The panel talked about some prominent artist/brand campaigns, starting with Clean Bandit’s infamous advert for Microsoft’s Cortana voice assistant. “Who thinks that reflected well on the artist?” asked Neville, to a clear show of no hands at all from the audience. What went wrong?
“I think the brief was basically we’ve got £500k to spend, we want an artist that’s number one in the charts, can you get us an artist?” said Miller. “There’s just no link to music whatsover. There’s no reason to have a music artist in that add at all: it could just be actors,” said Stainsby. “You’re getting relevance is probably what they thought: it’s a literal example of that kind of payment for services,” said Evans. “It was probably a last-minute deal,” suggested Miller. “It even could have been the marketing director just liked that record!” said Scoggins. “I worked in one job where every morning my boss would go ‘Have you got me Adele yet?’”
“It doesn’t seem to have affected their career,” noted Hoffman. “Maybe people will be thinking they should do this. They did it, everyone took the piss, but now they’re number one,” said Hoffman.

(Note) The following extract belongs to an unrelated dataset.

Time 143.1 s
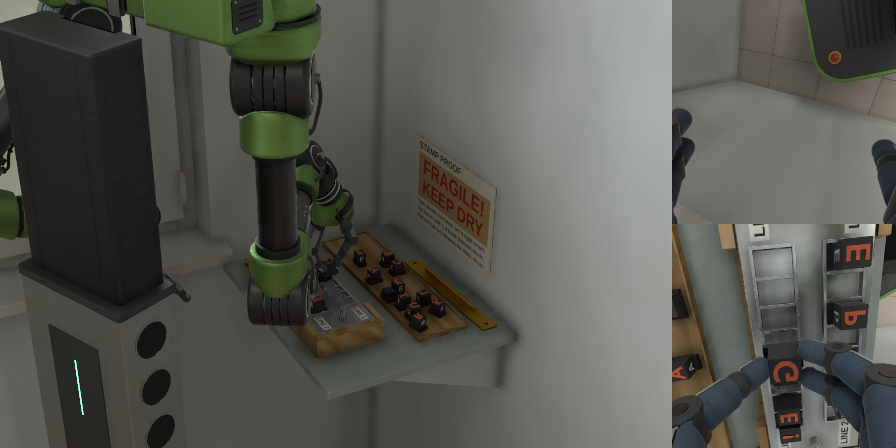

The conversation moved on to Iggy Pop’s ad for car-insurance firm Swiftcover. “The Iggy thing bothers me. He’s such an iconic figure… it’s like he’s sold his whole image. But the other side to that is, when he was at his peak with The Stooges, he probably didn’t earn much money… So a lot of us were like ‘fair play’. It might not be the coolest thing. But there was a bit of a backlash, because that company didn’t actually insure musicians.”
Then the panel screened Stormzy’s Adidas ad, which was used to announce the company’s signing of footballer Paul Pogba.
“I cannot find fault with it at all. It is an absolute perfect match,” said Stainsby. “Sometimes people forget the product in the mix of a campaign. But here you’ve got the artist, the product right and it resonates with the consumer they’re trying to reach,” added Miller.